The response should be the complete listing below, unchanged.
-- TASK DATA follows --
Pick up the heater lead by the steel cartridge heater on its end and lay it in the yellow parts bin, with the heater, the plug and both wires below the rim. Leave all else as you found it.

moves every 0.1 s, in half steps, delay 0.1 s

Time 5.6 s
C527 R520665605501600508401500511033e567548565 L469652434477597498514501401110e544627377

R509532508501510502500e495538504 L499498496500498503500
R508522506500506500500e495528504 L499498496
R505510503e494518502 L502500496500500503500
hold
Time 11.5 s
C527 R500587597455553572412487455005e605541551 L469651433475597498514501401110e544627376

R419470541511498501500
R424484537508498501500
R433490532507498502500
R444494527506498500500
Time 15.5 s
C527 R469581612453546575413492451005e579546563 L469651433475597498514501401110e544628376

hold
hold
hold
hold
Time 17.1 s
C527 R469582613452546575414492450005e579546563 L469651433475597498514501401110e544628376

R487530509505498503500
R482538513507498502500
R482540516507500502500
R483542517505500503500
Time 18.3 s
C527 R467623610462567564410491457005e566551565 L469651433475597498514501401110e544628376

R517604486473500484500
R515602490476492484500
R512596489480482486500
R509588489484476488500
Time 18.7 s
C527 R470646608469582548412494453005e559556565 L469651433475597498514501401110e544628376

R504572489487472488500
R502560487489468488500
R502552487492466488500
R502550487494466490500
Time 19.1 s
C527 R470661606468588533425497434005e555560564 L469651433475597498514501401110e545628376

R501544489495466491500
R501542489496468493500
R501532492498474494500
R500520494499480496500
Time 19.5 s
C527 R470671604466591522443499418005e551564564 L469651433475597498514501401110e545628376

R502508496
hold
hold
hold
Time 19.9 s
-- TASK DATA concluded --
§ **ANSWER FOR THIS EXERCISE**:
Pick up the heater lead by the steel cartridge heater on its end and lay it in the yellow parts bin, with the heater, the plug and both wires below the rim. Leave all else as you found it.

moves every 0.1 s, in half steps, delay 0.1 s

Time 5.6 s
C527 R520665605501600508401500511033e567548565 L469652434477597498514501401110e544627377

R509532508501510502500e495538504 L499498496500498503500
R508522506500506500500e495528504 L499498496
R505510503e494518502 L502500496500500503500
hold
Time 11.5 s
C527 R500587597455553572412487455005e605541551 L469651433475597498514501401110e544627376

R419470541511498501500
R424484537508498501500
R433490532507498502500
R444494527506498500500
Time 15.5 s
C527 R469581612453546575413492451005e579546563 L469651433475597498514501401110e544628376

hold
hold
hold
hold
Time 17.1 s
C527 R469582613452546575414492450005e579546563 L469651433475597498514501401110e544628376

R487530509505498503500
R482538513507498502500
R482540516507500502500
R483542517505500503500
Time 18.3 s
C527 R467623610462567564410491457005e566551565 L469651433475597498514501401110e544628376

R517604486473500484500
R515602490476492484500
R512596489480482486500
R509588489484476488500
Time 18.7 s
C527 R470646608469582548412494453005e559556565 L469651433475597498514501401110e544628376

R504572489487472488500
R502560487489468488500
R502552487492466488500
R502550487494466490500
Time 19.1 s
C527 R470661606468588533425497434005e555560564 L469651433475597498514501401110e545628376

R501544489495466491500
R501542489496468493500
R501532492498474494500
R500520494499480496500
Time 19.5 s
C527 R470671604466591522443499418005e551564564 L469651433475597498514501401110e545628376

R502508496
hold
hold
hold
Time 19.9 s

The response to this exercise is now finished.